Ertesi gün parka gittiklerinde Erhan hevesle yazılarını okumaya başladı, hiçbiri acemice denemelerden ileri gidememişti. Yine de genç kız onun hevesini kırmak istemiyordu.

" Daha özgün bir şeyler yazabilmek için biraz ara vermelisin bence" dedi,

" İyi şiir eline kalemi alıp sürekli karalamakla ortaya çıkmaz. Bak ünlü şairlere, etrafını iyi gözlemleyen insanlar gördüklerini iyi aktarırlar. Bir süre gözlerini kitap, defterden uzak tut, parkı, ağaçları, kuşları izle."

Yerinde bir eleştiri, yersiz övgülerden katbekat iyidir. Yine de gencin hevesi bir ölçüde kırıldı.

" Biraz dolaşmaya ne dersin? " dedi.

" Galiba bana hak veriyorsun" dedi genç kız.

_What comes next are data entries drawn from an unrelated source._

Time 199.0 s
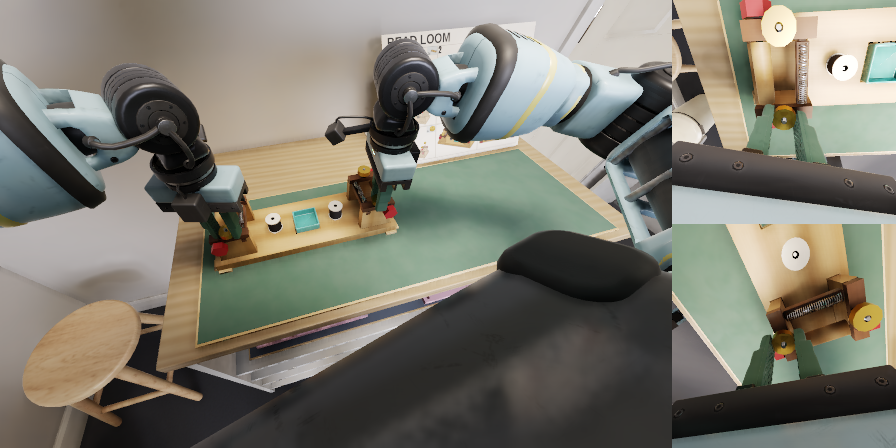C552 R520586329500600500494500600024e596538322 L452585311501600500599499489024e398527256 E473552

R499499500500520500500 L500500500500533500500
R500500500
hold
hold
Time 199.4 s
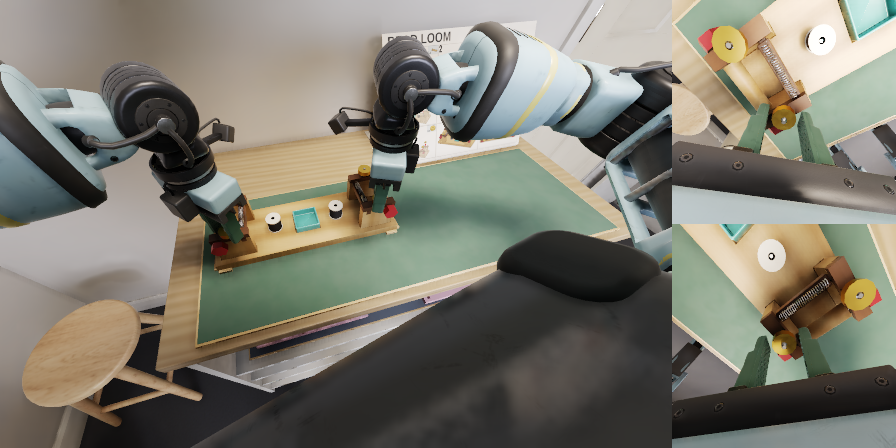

Parkta dolaşmaya başladılar, Erhan yıllardır etrafında olmasına alıştığı şeyleri farklı bir gözle izlemeye çalıştı. Ağaçlara baktı, parktaki bir ağaç ne bir ormanın parçasıydı ne de bir ovanın ortasında yalnız ve özgür. Yapay bir bütün oluşturuyorlardı sadece. Kendini düşündü, o da ne insanlardan kopabilmiş ne de tamamen onlara uyum sağlayabilmişti. Çiçeklere baktı, renkleriyle desenler oluşturmaları için özellikle ekilmiş çiçeklerdi bunlar. Tohum olarak ekildiklerinde hepsi aynıydı, zamanla değişmişlerdi, ancak daha tohumken bile hangi renk açacakları belliydi, yine de hepsi kendini özel hissediyor olmalıydı.

Yaşamı ile doğa arasında bu tür bağlantılar kurmak içinde bir tiksinti oluşturdu. Zaten bu tür benzetmeleri fazlasıyla zorlama bulurdu. Her zaman olaylara mantıklı yaklaşmayı tercih eder duygulara pek önem vermezdi. Belki de bu yüzden şiirleri pek başarılı değildi.

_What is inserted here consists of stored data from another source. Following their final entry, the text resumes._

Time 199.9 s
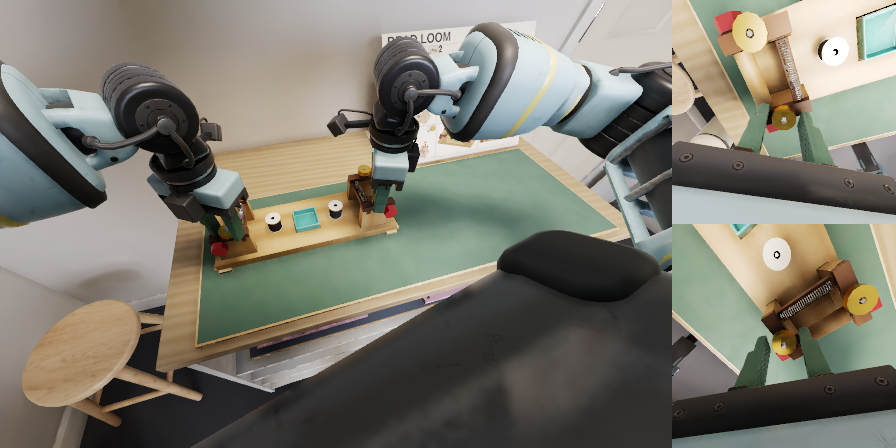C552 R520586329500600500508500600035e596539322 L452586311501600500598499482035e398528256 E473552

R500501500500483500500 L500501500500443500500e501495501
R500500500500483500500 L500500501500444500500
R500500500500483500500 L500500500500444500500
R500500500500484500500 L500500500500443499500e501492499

"Sanırım iyice abartıyorum" diye mırıldandı.

" Erhan şurdaki baban değil mi ? " diye sordu genç kız. Gerçekten de babası parkta bir adamla hararetli bir tartışma içindeydi.

" Burda ne işi var ki? "

Olay netleşene kadar uzaktan izlemeye karar verdiler. Bir süre sonra sesleri alçaldı, fısıldamaya başladılar. Adam İhsan Bey'e bir çanta uzattı , İhsan Bey çantaya uzandığında adam yüksek sesle "Unutma!" diye bağırdı. Adam uzaklaştıktan sonra İhsan Bey de parktan çıkıp eve doğru yöneldi.

Erhan'ın babası hakkında şüpheleri yoktu, yine de babasından çekindiği için ona o gün olanları sormamaya karar verdi.

O gün olay pek dikkatlerini çekmedi ve gezintilerine devam ettiler. Erhan ise gezintinin devamında ağaçları yeniden sadece birer ağaç olarak görmeye devam etti. Aksi düşüncelere dalabilmek için fazla güzel bir gündü.